Ageless love story

Nag’s feature debut Memories in March that won the National Film Award for Best Feature Film in English also had its world premiere at Busan in 2010 and competed in the New Currents section.
Soni Razdan.
Soni Razdan.

In common parlance, Yours Truly is the parting salutation at the end of a letter, but for National Award-winning filmmaker Sanjoy Nag, it is the title of his film that had its world premiere at the 23rd Busan International Film Festival (BIFF), which concluded in South Korea on October 13. It is Nag’s third outing at Asia’s biggest film festival, and his first one in Hindi to be selected in A Window on Asian Cinema section.

The film is based on Annie Zaidi’s short story The One That Was Announced. “I had read the story five years ago and found the plot cinematic enough for the big screen. It doesn’t fall into the traditional Indian narrative that we are used to seeing,” Nag says, on how he always had this story at the back of his  mind, but the problem was hunting for a producer and financier.

Pankaj Tripathi in stills from the movie
Pankaj Tripathi in stills from the movie

Nag narrated the story to Shiladitya Bora of Platoon One Films who liked it and got moving with the project. With Bora, Nikhil Chaudhary and Milapsinh Jadeja on board as co-producers, everything else started falling in place.

Yours Truly also happens to be Soni Razdan’s first film in a lead role. The film starring Pankaj Tripathi and Aahana Kumra also marks the screen debut of Soni’s husband, veteran filmmaker Mahesh Bhatt, making it the real-life couple’s first reel appearance together. Having pulled off a casting coup of sorts by roping in such diverse talents for Yours Truly, the filmmaker says, “It is a dream come true for me. Soni Razdan is extremely talented but remains one of the most underutilised actors of our times,” adding that having Maheshji on board wasn’t planned, but it just happened. “We didn’t know whom to cast for that role. I approached him, and he agreed,” he reveals.

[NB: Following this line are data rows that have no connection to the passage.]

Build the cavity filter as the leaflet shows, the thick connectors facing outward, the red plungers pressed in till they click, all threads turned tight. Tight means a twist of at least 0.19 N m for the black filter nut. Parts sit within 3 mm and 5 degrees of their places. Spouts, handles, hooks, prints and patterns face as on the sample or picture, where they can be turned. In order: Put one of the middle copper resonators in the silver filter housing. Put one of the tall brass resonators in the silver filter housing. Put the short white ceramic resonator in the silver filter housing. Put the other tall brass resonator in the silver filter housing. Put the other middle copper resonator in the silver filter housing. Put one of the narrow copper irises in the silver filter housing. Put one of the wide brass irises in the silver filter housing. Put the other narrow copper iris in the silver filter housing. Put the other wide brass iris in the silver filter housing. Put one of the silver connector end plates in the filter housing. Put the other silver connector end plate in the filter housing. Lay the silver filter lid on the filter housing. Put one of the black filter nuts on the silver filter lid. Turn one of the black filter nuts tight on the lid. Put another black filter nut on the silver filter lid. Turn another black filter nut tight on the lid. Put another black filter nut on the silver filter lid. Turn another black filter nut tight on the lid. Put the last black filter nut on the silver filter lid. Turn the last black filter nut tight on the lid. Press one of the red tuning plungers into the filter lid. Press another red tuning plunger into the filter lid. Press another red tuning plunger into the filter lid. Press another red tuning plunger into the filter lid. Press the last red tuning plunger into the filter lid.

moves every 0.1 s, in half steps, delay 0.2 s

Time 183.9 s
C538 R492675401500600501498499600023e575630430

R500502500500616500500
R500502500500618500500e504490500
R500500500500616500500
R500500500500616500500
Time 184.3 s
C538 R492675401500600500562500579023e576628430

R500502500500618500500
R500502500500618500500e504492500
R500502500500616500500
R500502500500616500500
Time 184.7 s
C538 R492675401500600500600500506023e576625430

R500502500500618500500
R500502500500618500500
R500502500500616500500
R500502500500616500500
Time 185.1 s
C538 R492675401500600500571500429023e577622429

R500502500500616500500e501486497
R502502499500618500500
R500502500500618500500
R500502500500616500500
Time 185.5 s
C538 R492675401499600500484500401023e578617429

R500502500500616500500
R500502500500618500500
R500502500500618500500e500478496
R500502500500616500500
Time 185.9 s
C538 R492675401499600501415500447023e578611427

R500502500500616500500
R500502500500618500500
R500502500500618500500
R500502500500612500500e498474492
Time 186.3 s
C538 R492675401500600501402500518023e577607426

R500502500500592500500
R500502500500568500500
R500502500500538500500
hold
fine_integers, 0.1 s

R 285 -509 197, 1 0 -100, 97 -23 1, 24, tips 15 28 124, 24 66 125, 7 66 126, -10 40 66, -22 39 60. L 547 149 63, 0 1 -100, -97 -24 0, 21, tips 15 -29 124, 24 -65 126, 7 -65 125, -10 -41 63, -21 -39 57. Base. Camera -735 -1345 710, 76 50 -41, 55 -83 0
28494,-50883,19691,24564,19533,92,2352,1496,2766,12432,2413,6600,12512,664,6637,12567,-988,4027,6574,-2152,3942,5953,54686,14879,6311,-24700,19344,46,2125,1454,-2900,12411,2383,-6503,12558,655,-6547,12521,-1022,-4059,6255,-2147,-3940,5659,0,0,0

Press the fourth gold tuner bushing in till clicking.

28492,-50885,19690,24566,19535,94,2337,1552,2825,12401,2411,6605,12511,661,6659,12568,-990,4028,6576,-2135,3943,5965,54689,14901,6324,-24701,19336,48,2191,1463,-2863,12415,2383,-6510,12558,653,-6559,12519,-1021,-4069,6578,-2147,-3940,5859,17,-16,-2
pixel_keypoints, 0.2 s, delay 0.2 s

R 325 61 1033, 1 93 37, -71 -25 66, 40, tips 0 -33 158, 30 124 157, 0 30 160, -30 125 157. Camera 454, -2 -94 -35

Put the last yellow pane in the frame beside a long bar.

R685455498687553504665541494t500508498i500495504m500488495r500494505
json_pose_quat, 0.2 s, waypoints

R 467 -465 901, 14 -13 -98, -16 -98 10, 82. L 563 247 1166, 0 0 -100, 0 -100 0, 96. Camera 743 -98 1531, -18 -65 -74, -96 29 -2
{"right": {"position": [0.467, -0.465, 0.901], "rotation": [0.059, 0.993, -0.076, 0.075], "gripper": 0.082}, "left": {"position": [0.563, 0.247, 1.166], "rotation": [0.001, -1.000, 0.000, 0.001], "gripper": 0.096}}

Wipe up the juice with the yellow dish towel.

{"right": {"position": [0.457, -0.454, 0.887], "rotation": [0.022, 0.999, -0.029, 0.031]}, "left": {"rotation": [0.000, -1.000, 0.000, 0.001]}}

Calling Tripathi a bundle of talent, he says, “He surprises me when I look at the kind of roles he is doing. Ditto for Kumra whom I had seen perform in a play, Sir Sir Sarla.”

The film is a mature love story that deals with loneliness, love and longing for the companionship of a woman who lives alone in Kolkata and is about to retire from her job. “The movie happened because the story attracted me as it talks about the purest form of love in a long time. There are certain norms for love stories on the big screen. It is often a story where the girl is 20, and the boy is 25, they fall in love, and the story ends. I find the concept of connecting love with age ridiculous. The entire construct of how a woman falls in love with a voice, and how she creates an image for that voice is what the film is all about,” he says.

Nag’s feature debut Memories in March that won the National Film Award for Best Feature Film in English also had its world premiere at Busan in 2010 and competed in the New Currents section.
His next Good Morning Sunshine is again an all-woman cast. “It has Shabana Azmi, Revathy, Rituparna Sengupta and Shweta Tripathi, and the film explores their bonding. It will hit the theatres this year,” he says.